かつてはコンスタントに放送され、高視聴率をとっていた心霊番組。だが、最近ではすっかり鳴りを潜めた。その理由について、以前、心霊番組の製作に携わっていた民放のディレクターはこう語る。
「当時の心霊番組は演出という名目のもとで仕込みやヤラセなどが当たり前に行われていたため、面白かった半面、トラブルも絶えなかった。ところが、コンプライアンスが厳守される世の中になり、過剰な演出が出来なくなった結果、怖さも半減、視聴者離れが始まり、心霊を売りにする番組は成立しなくなってしまったんです」
だが、心霊や都市伝説、陰謀論など、目に見えない怖さを求めるニーズがなくなったわけではなく、それらのファンが流れたのが、昨今急増中の「心霊系YouTube」だとされる。

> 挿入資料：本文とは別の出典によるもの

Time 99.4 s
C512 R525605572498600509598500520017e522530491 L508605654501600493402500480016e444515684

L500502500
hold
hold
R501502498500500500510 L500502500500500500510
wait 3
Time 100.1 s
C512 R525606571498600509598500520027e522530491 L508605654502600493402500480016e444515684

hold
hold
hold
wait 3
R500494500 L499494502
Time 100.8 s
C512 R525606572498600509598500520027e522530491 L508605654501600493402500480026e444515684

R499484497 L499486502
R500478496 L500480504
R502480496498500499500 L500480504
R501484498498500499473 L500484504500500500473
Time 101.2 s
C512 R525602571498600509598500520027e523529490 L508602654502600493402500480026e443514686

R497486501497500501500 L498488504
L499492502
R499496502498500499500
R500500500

「このテのチャンネルは、ホラーエンターテインメント番組とよばれ、日本全国の心霊スポットや恐怖ゾーン、廃墟をロケしたり、いわくつきの事故物件に住んだりと内容も様々。ただ、現在人気の『ゾゾゾ』をはじめ、『STスタジオ』『だいにぐるーぷ』等のチャンネルは、演出に頼らずにその恐ろしい雰囲気を画面越しに伝えることに徹しているため、テレビ番組では味わえないリアリティーがあり、特に『ゾゾゾ』などは動画の平均再生数が100万回超えと言われる超人気チャンネルとして認知されています」(前出・ディレクター)
とはいえ、心霊スポットには、訪問者に不幸をもたらすという不吉な噂がつきもの。心霊ユーチューバーはそうしたリスクを背負って、心霊スポットに足を運んでいるわけだが、それでも「ここだけはパスしたい」と人気ユーチューバーでも尻込みする最恐スポットが存在するのだとか。それが、岩手県にある「慰霊の森」なのだという。
「ここは、1971年7月30日にANAの旅客機と航空自衛隊の戦闘機が衝突、空中分解して旅客機に搭乗していた乗組員162名が全員亡くなった場所なんです。その後、墜落したあたりの跡地が整備され『慰霊の森』と名付けられ、昨年5月には航空安全祈願を込めて『森のしずく公園』という名称へ変更されました。地元では肝試しで入った若者が白髪の遺体となって発見されたという都市伝説もささやかれています。こうした噂を聞きつけて訪問したユーチューバーの中には精神状態が不安定になり、入院したという人もいるのだとか。そのため、百戦錬磨の心霊系ユーチューバーでさえ、この場所にだけは面白半分で行ったらヤバいと……。ま、触らぬ神に祟りなしといったところでしょうね」(前出・ディレクター)
再生数を稼ぎに足を踏み入れたものの、その独特の空気に耐えきれず、途中で逃げ出すという動画も目につく。信じるか信じないかは視聴者次第だが、パトカー出動騒ぎなども報告されているので、ユーチューバーでなくても訪問は控えたほうがよさそうだ。